Endocrinology: Growth
Endocrinology 1
Lin Yang, Ph.D
Children's Hospital of Fudan University
Shanghai, Shanghai, China (People's Republic)
Hui Xiao (she/her/hers)
NA
Children's Hospital of Fudan University
Shanghai, Shanghai, China (People's Republic)
The annual number of small for gestational age (SGA) births is ~1,072,100 in China, and SGA survivors remain at a high risk of adverse prognosis. It is crucial to identify disease disorders and predict prognosis for the SGA population.
Objective:
We aimed to describe the genetic characteristics and design a prognosis prediction model of SGA newborns.
Design/Methods:
This retrospective cohort study enrolled 723 SGA newborns from the China Neonatal Genomes Project (CNGP) between June 2018 and June 2020. Clinical exome sequencing was administered to each newborn. All SGA newborns were followed up over 2 years to document any documented any physical growth delay, neurodevelopmental delay, or death, either of which was classified as a poor prognosis.

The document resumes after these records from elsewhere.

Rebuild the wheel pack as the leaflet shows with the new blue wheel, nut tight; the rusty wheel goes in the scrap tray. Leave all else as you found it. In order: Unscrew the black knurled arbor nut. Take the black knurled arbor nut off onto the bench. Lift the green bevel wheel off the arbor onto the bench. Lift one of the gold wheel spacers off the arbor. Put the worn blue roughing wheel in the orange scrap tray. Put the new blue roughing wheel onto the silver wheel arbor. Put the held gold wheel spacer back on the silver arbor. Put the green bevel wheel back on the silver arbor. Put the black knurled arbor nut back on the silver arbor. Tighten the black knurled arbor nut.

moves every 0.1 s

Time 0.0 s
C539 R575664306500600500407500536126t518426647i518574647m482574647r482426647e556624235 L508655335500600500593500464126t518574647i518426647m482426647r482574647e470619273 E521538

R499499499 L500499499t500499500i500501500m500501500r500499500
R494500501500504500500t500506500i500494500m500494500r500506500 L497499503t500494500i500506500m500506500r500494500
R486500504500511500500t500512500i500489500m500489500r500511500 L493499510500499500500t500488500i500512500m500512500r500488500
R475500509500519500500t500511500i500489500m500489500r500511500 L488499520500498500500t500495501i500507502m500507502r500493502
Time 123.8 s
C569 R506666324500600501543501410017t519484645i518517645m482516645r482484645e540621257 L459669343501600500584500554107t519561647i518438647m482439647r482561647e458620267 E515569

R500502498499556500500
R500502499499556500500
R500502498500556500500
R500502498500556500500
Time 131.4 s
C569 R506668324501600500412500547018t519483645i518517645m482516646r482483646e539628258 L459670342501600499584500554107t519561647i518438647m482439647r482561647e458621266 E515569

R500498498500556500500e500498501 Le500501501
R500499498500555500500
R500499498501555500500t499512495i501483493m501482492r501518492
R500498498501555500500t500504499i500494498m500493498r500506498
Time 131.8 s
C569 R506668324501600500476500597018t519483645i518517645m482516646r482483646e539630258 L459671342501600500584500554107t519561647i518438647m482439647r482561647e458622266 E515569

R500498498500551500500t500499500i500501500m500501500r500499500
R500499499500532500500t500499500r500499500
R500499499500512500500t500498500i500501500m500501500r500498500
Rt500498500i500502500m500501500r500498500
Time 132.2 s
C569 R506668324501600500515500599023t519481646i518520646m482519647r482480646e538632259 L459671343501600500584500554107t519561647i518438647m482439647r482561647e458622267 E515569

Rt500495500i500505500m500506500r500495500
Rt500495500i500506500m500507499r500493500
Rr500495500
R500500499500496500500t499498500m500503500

The gene-based collapsing analyses and the gene burden analysis were applied to identify the risk genes for SGA and SGA with poor prognosis. The Gradient Boosting Machine framework was used to generate two models to predict the prognosis of SGA.
Results:
Of the 723 SGA newborns (439 [60.7%] males; mean [SD] age, 36.5 [3.3] weeks; mean [SD] birth weight, 2002.1 [626.8] g), 88 (12.2%) had genetic diagnosis, including 42 (47.7%) with monogenic diseases and 46 (52.3%) with chromosomal abnormalities. SGA newborns with genetic diagnosis presented higher rates in the proportion of severe SGA (birth weight less than the third percentile), and in the proportion of poor prognosis during follow-up than SGA without genetic diagnosis. SGA with chromosomal abnormalities showed higher proportions in physical growth and in neurodevelopmental delay than those with monogenic diseases (45.7% vs. 19.0%, P = 0.012). Risk genes for SGA and SGA with poor prognosis were enriched in development-related pathways. The SGA prognosis prediction model combining clinical and genetic factors achieved a higher area under the receiver operating characteristic curve (AUROC=0.82, 95% confidence interval [CI] 0.73-0.92) than the model using only clinical factors (AUROC=0.71, 95%CI 0.61-0.81; P =0.032).
Conclusion(s):
Genetic characteristics of SGA newborns included monogenic diseases and chromosomal abnormalities in approximately equal proportions, SGA newborns with chromosomal disorders had worse prognosis. The SGA prognosis prediction model combining genetic and clinical factors performed better. The application of next-generation sequencing in SGA newborns is helpful for early genetic diagnosis and clinical prognosis prediction.